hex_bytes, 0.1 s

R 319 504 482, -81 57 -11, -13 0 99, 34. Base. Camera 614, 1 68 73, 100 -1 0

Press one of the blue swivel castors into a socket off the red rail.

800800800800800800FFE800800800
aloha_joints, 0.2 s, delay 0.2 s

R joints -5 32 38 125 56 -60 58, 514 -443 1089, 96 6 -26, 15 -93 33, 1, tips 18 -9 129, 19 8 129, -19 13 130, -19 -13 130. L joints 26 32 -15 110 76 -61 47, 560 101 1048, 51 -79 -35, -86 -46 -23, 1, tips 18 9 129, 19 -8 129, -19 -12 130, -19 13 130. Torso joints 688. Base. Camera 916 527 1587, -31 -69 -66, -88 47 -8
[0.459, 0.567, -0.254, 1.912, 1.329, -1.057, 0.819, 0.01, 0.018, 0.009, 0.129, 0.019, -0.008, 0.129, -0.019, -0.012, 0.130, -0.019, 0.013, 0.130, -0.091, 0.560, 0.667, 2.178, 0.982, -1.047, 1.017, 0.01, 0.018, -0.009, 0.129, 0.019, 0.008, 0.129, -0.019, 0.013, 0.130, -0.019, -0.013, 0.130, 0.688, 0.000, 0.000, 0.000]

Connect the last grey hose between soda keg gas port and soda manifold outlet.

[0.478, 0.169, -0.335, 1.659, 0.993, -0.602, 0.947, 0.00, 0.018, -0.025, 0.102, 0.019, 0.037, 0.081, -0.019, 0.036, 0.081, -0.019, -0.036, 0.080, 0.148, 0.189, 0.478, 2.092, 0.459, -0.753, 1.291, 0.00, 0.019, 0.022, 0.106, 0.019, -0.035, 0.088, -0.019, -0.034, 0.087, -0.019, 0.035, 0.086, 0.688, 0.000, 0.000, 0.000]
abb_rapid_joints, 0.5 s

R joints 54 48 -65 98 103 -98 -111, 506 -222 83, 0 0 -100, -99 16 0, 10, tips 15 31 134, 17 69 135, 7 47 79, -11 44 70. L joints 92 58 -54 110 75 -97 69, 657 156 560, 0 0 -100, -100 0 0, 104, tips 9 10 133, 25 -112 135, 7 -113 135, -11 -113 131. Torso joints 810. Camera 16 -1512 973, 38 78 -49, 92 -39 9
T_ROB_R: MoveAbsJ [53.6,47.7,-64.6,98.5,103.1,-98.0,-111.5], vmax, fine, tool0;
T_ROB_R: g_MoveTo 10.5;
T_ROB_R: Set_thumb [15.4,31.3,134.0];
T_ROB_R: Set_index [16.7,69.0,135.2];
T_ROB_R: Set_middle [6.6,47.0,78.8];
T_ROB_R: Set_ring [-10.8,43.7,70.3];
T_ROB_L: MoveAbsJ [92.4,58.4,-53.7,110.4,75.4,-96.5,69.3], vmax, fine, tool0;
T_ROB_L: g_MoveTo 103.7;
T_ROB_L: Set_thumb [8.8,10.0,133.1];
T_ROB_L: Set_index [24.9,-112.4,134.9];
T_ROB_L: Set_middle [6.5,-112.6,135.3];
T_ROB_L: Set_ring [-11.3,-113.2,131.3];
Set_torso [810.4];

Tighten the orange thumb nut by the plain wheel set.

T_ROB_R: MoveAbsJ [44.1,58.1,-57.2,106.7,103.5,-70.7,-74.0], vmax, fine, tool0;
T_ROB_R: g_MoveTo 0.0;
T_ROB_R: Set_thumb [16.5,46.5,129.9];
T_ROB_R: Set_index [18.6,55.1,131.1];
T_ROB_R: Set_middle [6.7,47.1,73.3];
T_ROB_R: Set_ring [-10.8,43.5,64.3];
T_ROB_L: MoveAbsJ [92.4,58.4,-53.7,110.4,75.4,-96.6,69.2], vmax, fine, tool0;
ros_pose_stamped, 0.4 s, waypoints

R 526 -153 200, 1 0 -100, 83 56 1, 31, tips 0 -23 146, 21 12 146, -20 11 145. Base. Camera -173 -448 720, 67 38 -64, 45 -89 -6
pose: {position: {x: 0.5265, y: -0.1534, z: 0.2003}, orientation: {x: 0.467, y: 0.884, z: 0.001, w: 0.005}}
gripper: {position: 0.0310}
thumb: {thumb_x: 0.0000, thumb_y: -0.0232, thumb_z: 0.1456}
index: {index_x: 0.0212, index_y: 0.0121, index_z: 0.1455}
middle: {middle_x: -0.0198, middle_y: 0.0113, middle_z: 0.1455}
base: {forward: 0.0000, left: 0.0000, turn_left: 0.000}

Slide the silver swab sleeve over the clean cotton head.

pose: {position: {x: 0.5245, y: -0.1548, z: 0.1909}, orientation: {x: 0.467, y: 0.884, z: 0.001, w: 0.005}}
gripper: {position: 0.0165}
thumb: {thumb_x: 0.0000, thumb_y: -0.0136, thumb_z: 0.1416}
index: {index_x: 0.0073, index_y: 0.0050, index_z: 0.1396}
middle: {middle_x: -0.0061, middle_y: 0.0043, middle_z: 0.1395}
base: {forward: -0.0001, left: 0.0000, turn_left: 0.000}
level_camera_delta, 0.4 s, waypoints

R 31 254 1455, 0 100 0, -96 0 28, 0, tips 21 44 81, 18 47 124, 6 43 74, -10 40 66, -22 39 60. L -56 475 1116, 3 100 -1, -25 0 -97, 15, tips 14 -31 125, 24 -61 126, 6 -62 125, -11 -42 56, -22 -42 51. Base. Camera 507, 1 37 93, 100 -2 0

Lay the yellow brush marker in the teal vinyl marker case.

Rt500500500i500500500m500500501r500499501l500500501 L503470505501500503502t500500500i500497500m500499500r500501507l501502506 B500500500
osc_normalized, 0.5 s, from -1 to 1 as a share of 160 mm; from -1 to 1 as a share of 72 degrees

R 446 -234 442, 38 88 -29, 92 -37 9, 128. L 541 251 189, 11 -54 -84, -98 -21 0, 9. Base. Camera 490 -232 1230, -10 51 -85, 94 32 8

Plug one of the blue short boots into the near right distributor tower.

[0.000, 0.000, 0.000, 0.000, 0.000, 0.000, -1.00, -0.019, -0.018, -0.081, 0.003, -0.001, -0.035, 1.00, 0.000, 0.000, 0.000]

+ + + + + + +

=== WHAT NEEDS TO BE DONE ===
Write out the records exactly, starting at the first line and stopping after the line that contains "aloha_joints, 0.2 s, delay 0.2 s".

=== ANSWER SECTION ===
hex_bytes, 0.1 s

R 319 504 482, -81 57 -11, -13 0 99, 34. Base. Camera 614, 1 68 73, 100 -1 0

Press one of the blue swivel castors into a socket off the red rail.

800800800800800800FFE800800800
aloha_joints, 0.2 s, delay 0.2 s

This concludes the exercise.